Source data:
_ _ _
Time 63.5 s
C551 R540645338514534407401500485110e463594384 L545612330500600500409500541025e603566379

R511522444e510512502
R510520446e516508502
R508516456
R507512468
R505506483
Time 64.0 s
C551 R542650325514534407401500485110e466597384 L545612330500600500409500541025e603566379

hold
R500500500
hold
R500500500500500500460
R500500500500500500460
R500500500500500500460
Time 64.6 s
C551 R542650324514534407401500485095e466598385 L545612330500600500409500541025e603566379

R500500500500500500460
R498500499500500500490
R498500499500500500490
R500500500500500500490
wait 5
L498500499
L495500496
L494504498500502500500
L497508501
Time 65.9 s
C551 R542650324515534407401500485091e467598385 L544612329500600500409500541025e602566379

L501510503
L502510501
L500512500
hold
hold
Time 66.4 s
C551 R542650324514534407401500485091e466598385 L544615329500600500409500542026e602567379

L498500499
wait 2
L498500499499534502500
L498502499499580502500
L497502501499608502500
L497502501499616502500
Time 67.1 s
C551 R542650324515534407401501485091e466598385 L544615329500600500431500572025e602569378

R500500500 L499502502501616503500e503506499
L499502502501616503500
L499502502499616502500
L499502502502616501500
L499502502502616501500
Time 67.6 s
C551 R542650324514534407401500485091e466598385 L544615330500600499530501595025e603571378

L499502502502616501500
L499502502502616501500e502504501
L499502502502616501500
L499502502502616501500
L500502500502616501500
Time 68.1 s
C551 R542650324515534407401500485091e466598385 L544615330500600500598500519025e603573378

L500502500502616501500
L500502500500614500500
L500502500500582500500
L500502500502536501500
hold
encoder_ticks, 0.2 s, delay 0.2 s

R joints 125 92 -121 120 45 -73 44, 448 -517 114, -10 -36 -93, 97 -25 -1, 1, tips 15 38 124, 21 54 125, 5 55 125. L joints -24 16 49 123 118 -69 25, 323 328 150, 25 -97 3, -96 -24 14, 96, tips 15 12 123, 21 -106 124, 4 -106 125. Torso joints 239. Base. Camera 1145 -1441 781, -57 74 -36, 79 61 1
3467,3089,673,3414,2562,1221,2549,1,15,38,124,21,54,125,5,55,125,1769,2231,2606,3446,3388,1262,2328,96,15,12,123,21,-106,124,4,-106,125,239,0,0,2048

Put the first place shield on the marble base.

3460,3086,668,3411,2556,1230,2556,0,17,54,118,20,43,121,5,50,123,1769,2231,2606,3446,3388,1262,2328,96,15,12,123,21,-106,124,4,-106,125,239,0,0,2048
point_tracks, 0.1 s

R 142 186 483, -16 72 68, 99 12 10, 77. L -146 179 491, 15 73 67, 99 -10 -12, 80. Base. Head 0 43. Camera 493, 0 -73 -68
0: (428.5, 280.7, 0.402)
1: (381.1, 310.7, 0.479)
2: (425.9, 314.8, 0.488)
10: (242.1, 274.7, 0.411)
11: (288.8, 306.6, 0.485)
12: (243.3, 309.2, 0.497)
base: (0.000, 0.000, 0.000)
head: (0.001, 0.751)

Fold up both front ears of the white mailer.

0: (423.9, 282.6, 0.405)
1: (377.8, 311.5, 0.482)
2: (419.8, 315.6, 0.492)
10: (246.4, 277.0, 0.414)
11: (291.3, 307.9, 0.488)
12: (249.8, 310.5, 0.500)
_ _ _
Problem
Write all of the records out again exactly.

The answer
Time 63.5 s
C551 R540645338514534407401500485110e463594384 L545612330500600500409500541025e603566379

R511522444e510512502
R510520446e516508502
R508516456
R507512468
R505506483
Time 64.0 s
C551 R542650325514534407401500485110e466597384 L545612330500600500409500541025e603566379

hold
R500500500
hold
R500500500500500500460
R500500500500500500460
R500500500500500500460
Time 64.6 s
C551 R542650324514534407401500485095e466598385 L545612330500600500409500541025e603566379

R500500500500500500460
R498500499500500500490
R498500499500500500490
R500500500500500500490
wait 5
L498500499
L495500496
L494504498500502500500
L497508501
Time 65.9 s
C551 R542650324515534407401500485091e467598385 L544612329500600500409500541025e602566379

L501510503
L502510501
L500512500
hold
hold
Time 66.4 s
C551 R542650324514534407401500485091e466598385 L544615329500600500409500542026e602567379

L498500499
wait 2
L498500499499534502500
L498502499499580502500
L497502501499608502500
L497502501499616502500
Time 67.1 s
C551 R542650324515534407401501485091e466598385 L544615329500600500431500572025e602569378

R500500500 L499502502501616503500e503506499
L499502502501616503500
L499502502499616502500
L499502502502616501500
L499502502502616501500
Time 67.6 s
C551 R542650324514534407401500485091e466598385 L544615330500600499530501595025e603571378

L499502502502616501500
L499502502502616501500e502504501
L499502502502616501500
L499502502502616501500
L500502500502616501500
Time 68.1 s
C551 R542650324515534407401500485091e466598385 L544615330500600500598500519025e603573378

L500502500502616501500
L500502500500614500500
L500502500500582500500
L500502500502536501500
hold
encoder_ticks, 0.2 s, delay 0.2 s

R joints 125 92 -121 120 45 -73 44, 448 -517 114, -10 -36 -93, 97 -25 -1, 1, tips 15 38 124, 21 54 125, 5 55 125. L joints -24 16 49 123 118 -69 25, 323 328 150, 25 -97 3, -96 -24 14, 96, tips 15 12 123, 21 -106 124, 4 -106 125. Torso joints 239. Base. Camera 1145 -1441 781, -57 74 -36, 79 61 1
3467,3089,673,3414,2562,1221,2549,1,15,38,124,21,54,125,5,55,125,1769,2231,2606,3446,3388,1262,2328,96,15,12,123,21,-106,124,4,-106,125,239,0,0,2048

Put the first place shield on the marble base.

3460,3086,668,3411,2556,1230,2556,0,17,54,118,20,43,121,5,50,123,1769,2231,2606,3446,3388,1262,2328,96,15,12,123,21,-106,124,4,-106,125,239,0,0,2048
point_tracks, 0.1 s

R 142 186 483, -16 72 68, 99 12 10, 77. L -146 179 491, 15 73 67, 99 -10 -12, 80. Base. Head 0 43. Camera 493, 0 -73 -68
0: (428.5, 280.7, 0.402)
1: (381.1, 310.7, 0.479)
2: (425.9, 314.8, 0.488)
10: (242.1, 274.7, 0.411)
11: (288.8, 306.6, 0.485)
12: (243.3, 309.2, 0.497)
base: (0.000, 0.000, 0.000)
head: (0.001, 0.751)

Fold up both front ears of the white mailer.

0: (423.9, 282.6, 0.405)
1: (377.8, 311.5, 0.482)
2: (419.8, 315.6, 0.492)
10: (246.4, 277.0, 0.414)
11: (291.3, 307.9, 0.488)
12: (249.8, 310.5, 0.500)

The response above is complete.